Are Large Language Models Effective Knowledge Graph Constructors?
Ruirui Chen, Weifeng Jiang, Chengwei Qin, Bo Xiong, Fiona Liausvia, Dongkyu Choi, Boon Kiat Quek
TL;DR
This paper tackles knowledge graph construction from text using large language models by proposing a hierarchical extraction framework that progresses from initial extraction to splitting and abstraction, while integrating coreference resolution, entity deduplication, and source tracing. It evaluates six diverse LLMs in a zero-shot setting on 3,216 sentences from papers about children's mental well-being, using both structural (Fraction in Giant Component, $F_{GC} = \frac{|C_{max}|}{|V|}$) and semantic (GPT-4.1-based) judgments across stages. The authors demonstrate that the hierarchical approach improves graph connectivity and semantic coherence, though model-specific trade-offs exist in accuracy, coverage, and computation time, and they emphasize the necessity of human validation for gold-standard KG quality.
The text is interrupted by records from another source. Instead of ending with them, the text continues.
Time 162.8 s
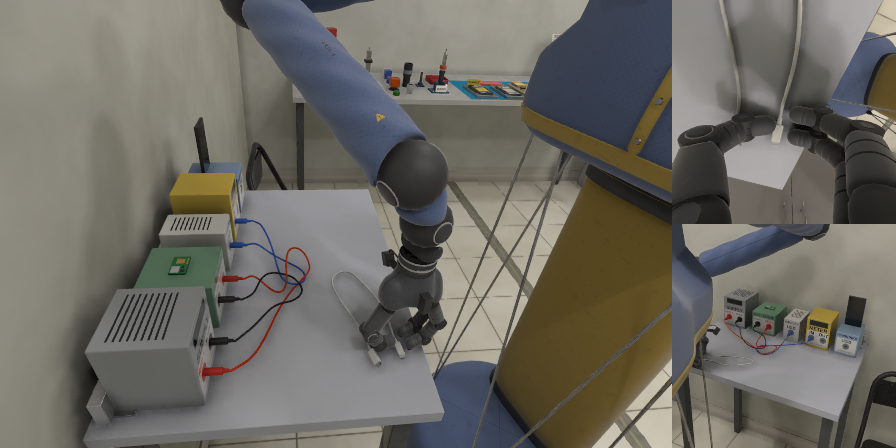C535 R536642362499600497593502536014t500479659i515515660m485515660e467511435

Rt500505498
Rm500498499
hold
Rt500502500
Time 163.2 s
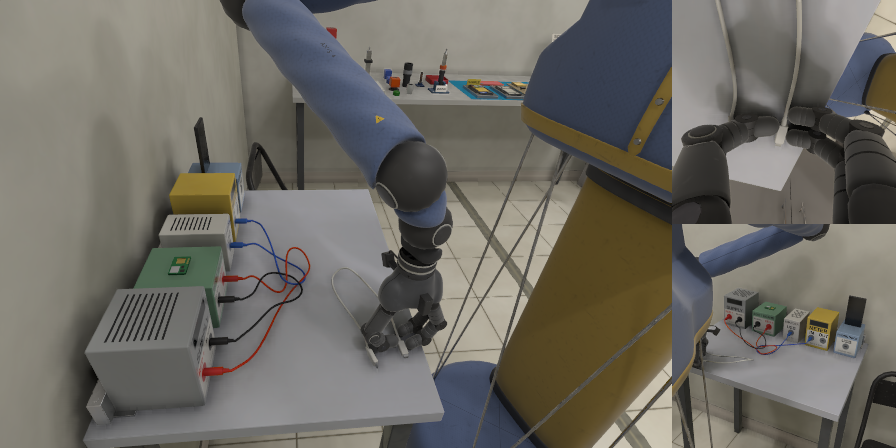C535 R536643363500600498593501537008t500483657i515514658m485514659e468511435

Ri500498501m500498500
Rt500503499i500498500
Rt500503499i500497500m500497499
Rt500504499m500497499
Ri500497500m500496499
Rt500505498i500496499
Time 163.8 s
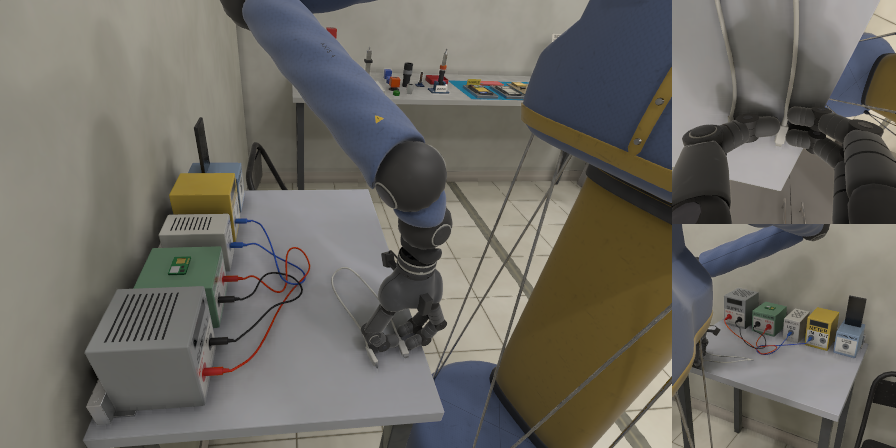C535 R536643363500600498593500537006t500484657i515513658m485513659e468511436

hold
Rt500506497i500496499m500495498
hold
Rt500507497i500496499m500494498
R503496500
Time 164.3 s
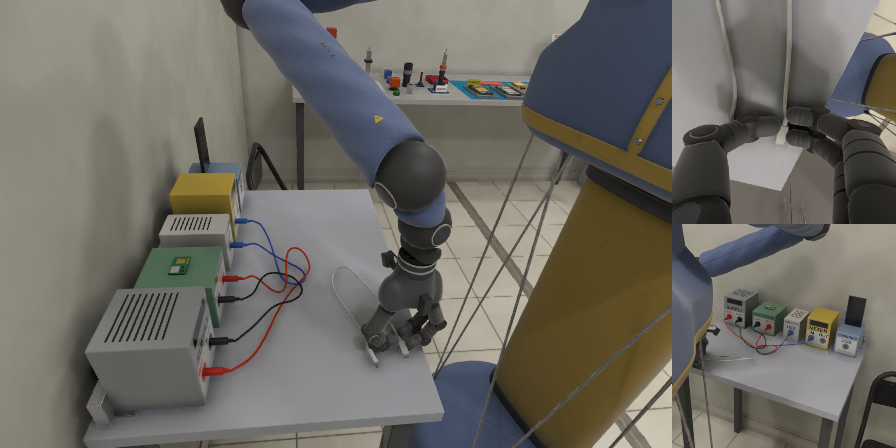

A released dataset of LLM-generated KGs aims to promote transparent, reliable applications in healthcare and other high-stakes domains, while highlighting open challenges in long-text prompting, evaluation, and downstream task integration.
Abstract
Knowledge graphs (KGs) are vital for knowledge-intensive tasks and have shown promise in reducing hallucinations in large language models (LLMs). However, constructing high-quality KGs remains difficult, requiring accurate information extraction and structured representations that support interpretability and downstream utility. Existing LLM-based approaches often focus narrowly on entity and relation extraction, limiting coverage to sentence-level contexts or relying on predefined schemas. We propose a hierarchical extraction framework that organizes information at multiple levels, enabling the creation of semantically rich and well-structured KGs. Using state-of-the-art LLMs, we extract and construct knowledge graphs and evaluate them comprehensively from both structural and semantic perspectives. Our results highlight the strengths and shortcomings of current LLMs in KG construction and identify key challenges for future work. To advance research in this area, we also release a curated dataset of LLM-generated KGs derived from research papers on children's mental well-being. This resource aims to foster more transparent, reliable, and impactful applications in high-stakes domains such as healthcare.